Plan Unfair And Financially Unsound
It is galling for anyone, especially the Tribune to think this plan is fair. Moreover, the plan is still financially unsound.
Here are some slides from the November 2009 PERA Legislative Audit Presentation.
click on any chart for sharper image
There are four independent trusts covering different segments of the labor market: judicial, state, schools and local government workers. In January, Denver Public Schools will be added as a fifth division.
Here are what two of the funds look like right now.
At a 7% rate of return the State Division will be completely out of money by 2026. At an 8.5% rate of return the money would run out by 2029.
At a 7% rate of return the School Division will be completely out of money by 2029. At an 8.5% rate of return the money would run out by 2033.
The above charts reflect the current situation.
Based on the proposals and an 8% return here are the new projections.
Even with those proposals, the plans are woefully underfunded all the way until 2036 on the School Division and as far as the eye can see on the State Division.
Unfortunately the new projections do not show what happens at 7% or 6% but it for sure will not look pretty.
Taxpayers of course are on the hook for any decencies.
Unfortunately, an expected rate of return of 8% is not realistic at all, especially for the next decade. Unemployment is going to remain high, the odds of another stock market crash area high, the odds of a double dip recession are high, and boomer demographics ensure that spending and thus tax revenue as well as stock market earnings are not going to return to 2006 levels of growth.

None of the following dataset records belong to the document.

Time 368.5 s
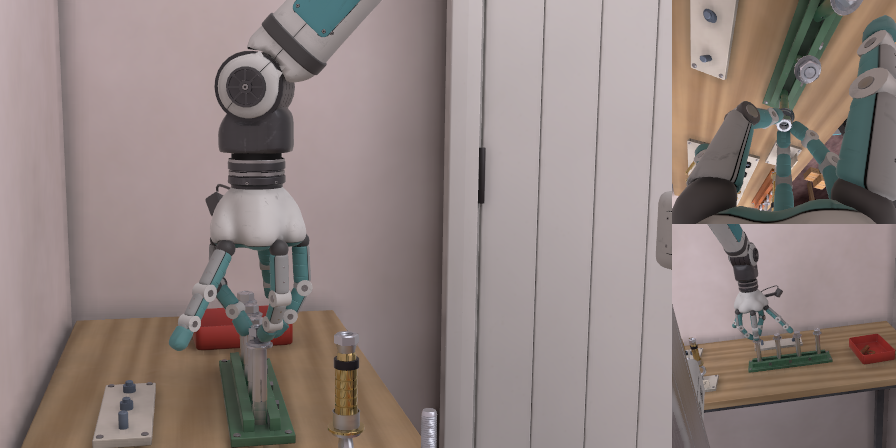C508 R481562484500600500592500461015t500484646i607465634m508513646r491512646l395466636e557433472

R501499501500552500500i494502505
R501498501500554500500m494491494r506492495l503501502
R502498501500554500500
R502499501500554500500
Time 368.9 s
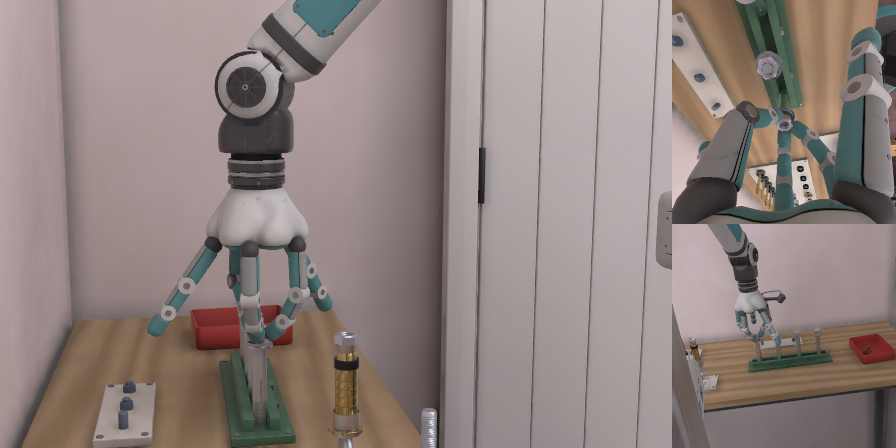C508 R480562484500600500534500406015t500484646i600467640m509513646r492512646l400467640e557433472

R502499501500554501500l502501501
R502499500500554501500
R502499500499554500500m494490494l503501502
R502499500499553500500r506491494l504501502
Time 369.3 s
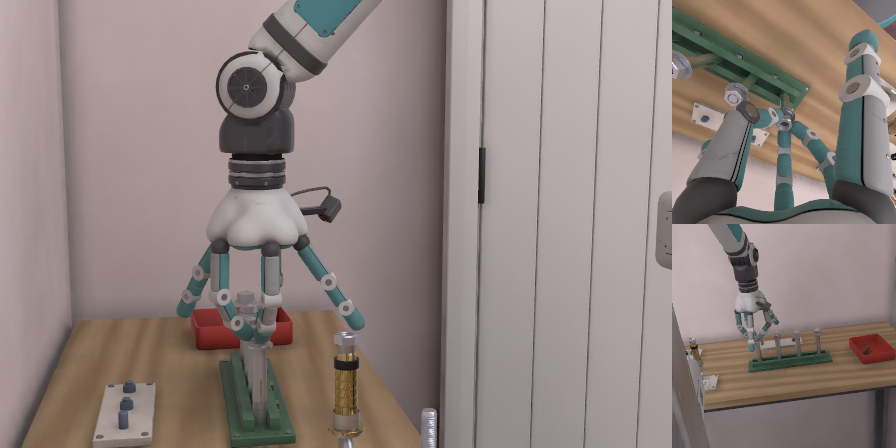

The stock market right now is one of the most overvalued in history. It only looks good in comparison to the 2007 S&P valuation or the 2000 Nasdaq valuation. The S&P has been flat for a decade and it is quite possible if not likely it will be flat at best for another 5-10 years.
Here is another way of looking at it. Ten year treasuries are yielding under 4%. It will take a lot of excess risk to remotely come close to 8% returns.
1) Kill defined benefit plans for all new employees
2) If plan assumptions are not met, the plan participants, not taxpayers take the hit
3) Taxpayers add 0% additional funding. Enough is enough.
Point number two will allow whatever ridiculous assumptions PERA wants to make. However, I would recommend PERA assume something along the lines of 5-6% expected rates of return than 8%.
The "2/2/2" proposal is not remotely a down payment on what needs to happen. This plan should not be approved. It is a joke that addresses no long-term issues.